Based on the above analyzed cyber threat information (CTI), a CTI query related to the file is generated and passed to the natural language model (S89300).

CTI queries related to files can either include keywords from the analyzed cyber threat information (CTI) as is, or generate supplementary queries with keywords from the analyzed cyber threat information (CTI).

For example, the generated CTI query could be a hash value of a file, an attack ID from MITRE & ATT&CK, an identifier for an attack group, or attack techniques associated with an attack campaign, or supplementary queries containing these keywords.

Therefore, even if the client does not have knowledge of the analyzed cyber threat information (CTI) or is not familiar with or does not understand the expression of the analyzed cyber threat information (CTI), the intelligence platform can generate a CTI query or a CTI supplementary query using keywords of the analyzed CTI.

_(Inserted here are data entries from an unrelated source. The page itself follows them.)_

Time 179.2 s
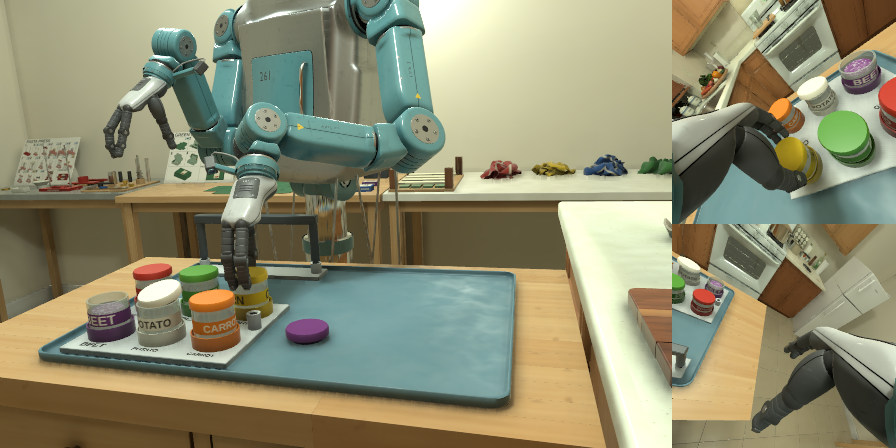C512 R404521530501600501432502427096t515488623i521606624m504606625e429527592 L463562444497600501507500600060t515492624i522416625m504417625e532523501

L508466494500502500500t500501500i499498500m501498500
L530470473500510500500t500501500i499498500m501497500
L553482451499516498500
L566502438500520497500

And even if the client does not understand the analyzed CTI visualization information, it can obtain explanatory information by passing the CTI query to the natural language model.

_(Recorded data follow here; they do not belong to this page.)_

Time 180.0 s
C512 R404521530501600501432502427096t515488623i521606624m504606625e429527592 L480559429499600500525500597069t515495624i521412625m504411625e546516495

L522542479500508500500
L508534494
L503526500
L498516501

Provides cyber threat information (CTI) for the analyzed file and natural language description information according to the CTI query obtained from the natural language model (S89400).

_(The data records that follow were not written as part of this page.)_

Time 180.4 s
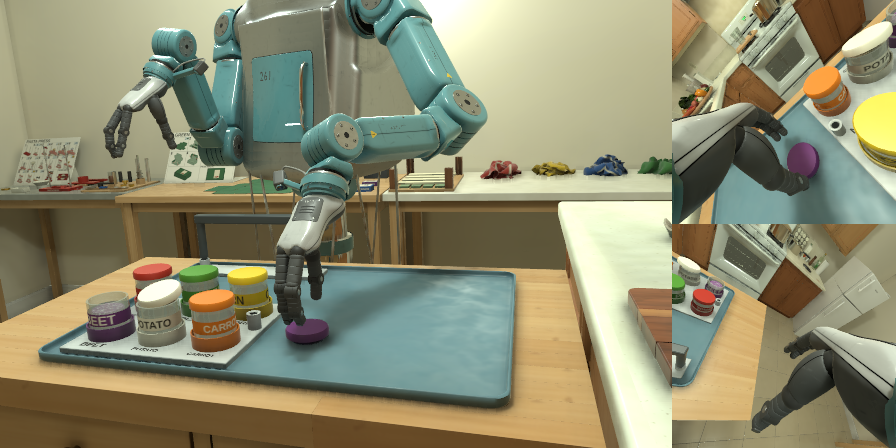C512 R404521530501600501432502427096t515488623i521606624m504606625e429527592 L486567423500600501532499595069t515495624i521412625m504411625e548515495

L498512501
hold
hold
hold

The natural language model generates a natural language description of the analyzed cyber threat information (CTI) based on the CTI query for the above file, and the intelligence platform can provide the natural language description to the client from the analyzed cyber threat information (CTI) and the natural language model. An example of the process in which the natural language model generates natural language description information for the cyber threat information (CTI) is illustrated in detail in FIGS. 71 to 74.

When the natural language model generates CTI natural language description information as a response to a CTI query for the above file, the database of the intelligence platform can be searched to generate a group of candidate responses. In addition, the natural language model can provide data stored in the database of the intelligence platform as evidence or basis for the candidate responses.

Accordingly, the client can obtain analyzed cyber threat information (CTI) (e.g., attack techniques, attack groups, and attack campaigns) for the above file from the intelligence platform, and visualization information of the analyzed information. And the client can obtain a natural language description of the analyzed cyber threat information (CTI) or the visualization information.

Additionally, clients can obtain evidence or justification for natural language descriptions of cyber threat intelligence (CTI) from the intelligence platform.

FIG. 81 is a drawing disclosing another example of providing CTI description information for analysis results of a file according to an embodiment.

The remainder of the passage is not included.